An innovative basic fibroblast growth factor (bFGF)-loaded polycaprolactone (PCL) fibrous membrane with highly aligned structure is developed for guided tissue regeneration (GTR). The aligned membrane is fabricated by electrospinning. In order to make efficient use of bFGF, PCL electrospun fibrous membrane is firstly surface-coated by self-polymerization of dopamine, and followed by immobilization of heparin via covalent conjugation to the polydopamine (PDA) layer. Subsequently, bFGF is loaded by binding to heparin. The loading yield of bFGF on heparin-immobilized PDA-coated PCL membrane significantly increases to around 7 times as compared with that of pure PCL membrane. NIH-3T3 cells show an enhanced proliferation and exhibit a stretched morphology aligned along the direction of the fibers on the aligned membranes. However, aligned bFGF-loaded PCL membrane exhibit a similar morphology but a highest cell density prolonged till 9 days. The synergetic effect of growth factor and topography would effectively regulate cell proliferation.

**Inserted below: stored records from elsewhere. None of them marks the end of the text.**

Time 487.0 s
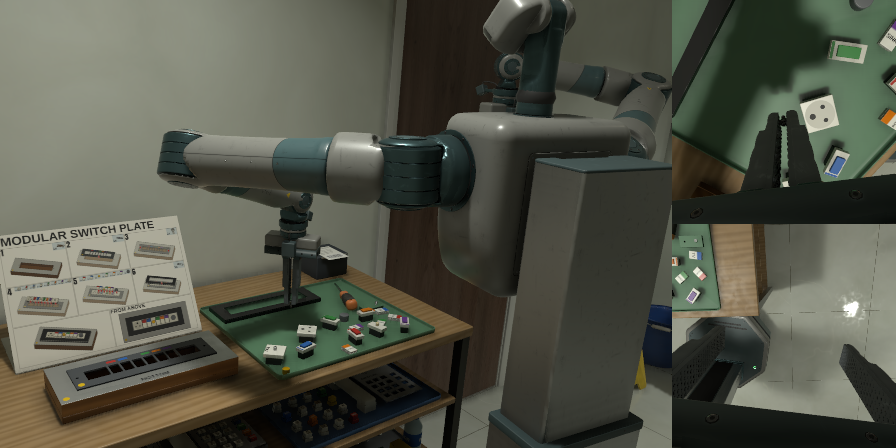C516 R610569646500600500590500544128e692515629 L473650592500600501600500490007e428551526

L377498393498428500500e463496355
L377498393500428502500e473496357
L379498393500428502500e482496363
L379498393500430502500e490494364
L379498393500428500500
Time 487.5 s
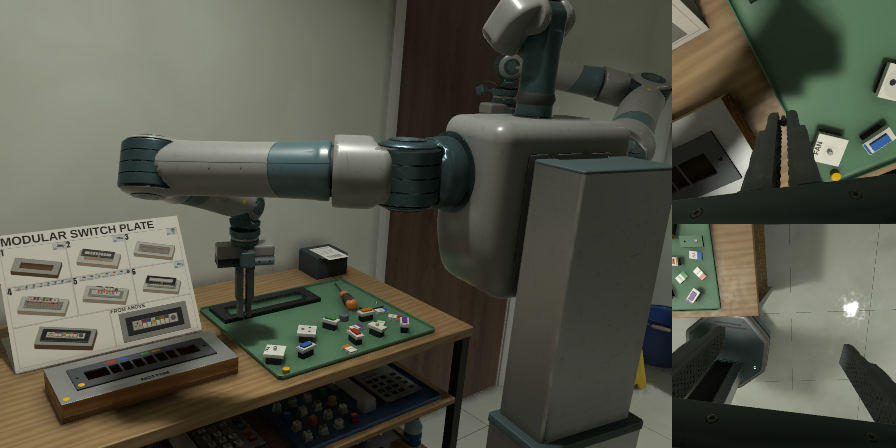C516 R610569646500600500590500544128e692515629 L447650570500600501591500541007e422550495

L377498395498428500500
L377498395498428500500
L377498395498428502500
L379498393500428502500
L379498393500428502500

开发了一种具有高度对齐结构的创新型基础成纤维细胞生长因子 (bFGF) 负载聚己内酯 (PCL) 纤维膜，用于引导组织再生 (GTR)。对齐的膜是通过静电纺丝制造的。为了有效利用 bFGF，PCL 电纺纤维膜首先通过多巴胺的自聚合进行表面涂层，然后通过与聚多巴胺 (PDA) 层的共价结合固定肝素。随后，通过与肝素结合加载 bFGF。与纯 PCL 膜相比，bFGF 在肝素固定化 PDA 涂层 PCL 膜上的负载率显着增加至 7 倍左右。NIH-3T3 细胞显示出增强的增殖并表现出沿排列膜上纤维方向排列的拉伸形态。然而，对齐的装载 bFGF 的 PCL 膜表现出相似的形态，但最高细胞密度延长至 9 天。生长因子和地形的协同作用将有效地调节细胞增殖。